En tiempos recientes la Organización Mundial de la Salud (OMS) señala que el estrés afecta a 75% de los trabajadores —subrayemos eso, los trabajadores, así como no ignoremos el aumento exponencial en los últimos años del consumo de clonazepam (y de ansiolíticos en general)—, que se decanta en un 25% de los infartos ligados a este mal: diabetes, hipertensión arterial, ansiedad, depresión, falta de apetito sexual, cansancio; aproximadamente el 15% de las consultas médicas están relacionadas con el estrés. La Organización Mundial de la Salud planteaba que en 2020 el estrés sería la segunda causa de padecimiento en el mundo. Todo esto cuando nos alcanzó la pandemia, con diabetes, hipertensión arterial, ansiedad, depresión, y con un almanaque al que queremos darle vuelta.

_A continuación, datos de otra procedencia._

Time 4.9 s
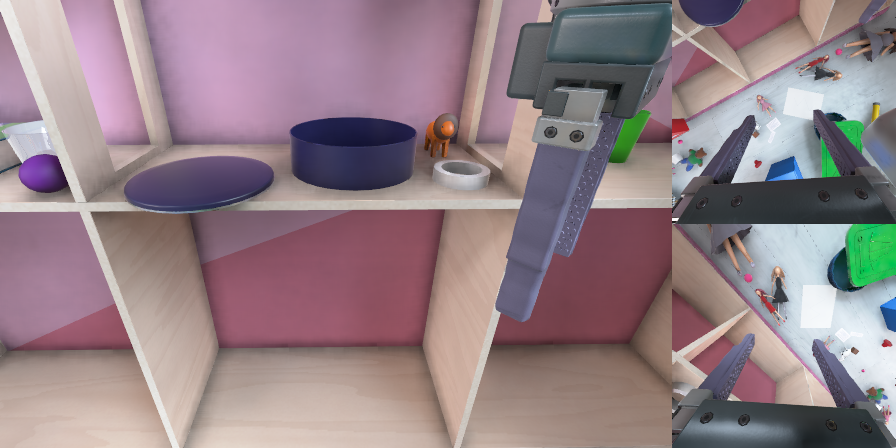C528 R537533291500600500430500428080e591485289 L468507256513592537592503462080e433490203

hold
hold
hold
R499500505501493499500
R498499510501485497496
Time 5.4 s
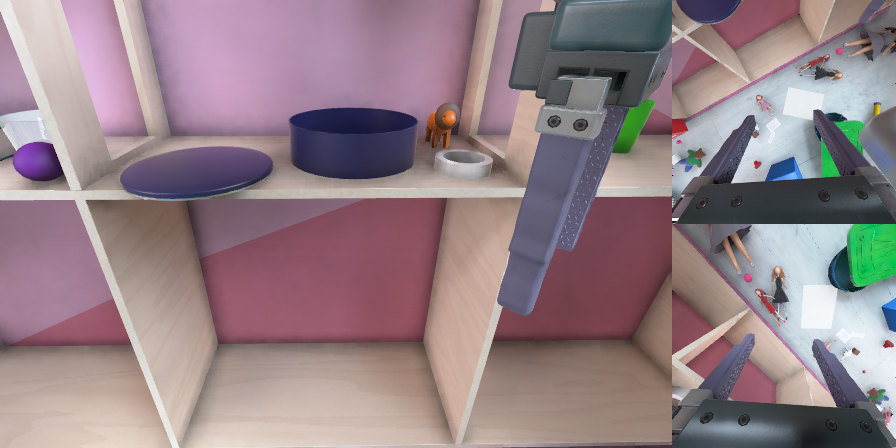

Es decir, la pandemia no conoce fronteras, las afecciones mentales tampoco. En su recorrido desbordan los muros de los espacios laborales, tocan a la gente del sector informal, se introducen y penetran en las dinámicas ordinarias en los hogares, en los mercados; hacen surcos en las zonas rurales e indígenas. El encierro es para salvar vidas, pero también daña la vida. La respuesta en el siglo XXI no puede ser solamente biológica. Al lado de los epidemiólogos y virólogos, con ellos, es necesaria la presencia de psicólogos, economistas, sociólogos, en un espacio dialógico amplio y productivo. La mirada parcial entrecierra otras posibles rutas para encarar los impactos del virus.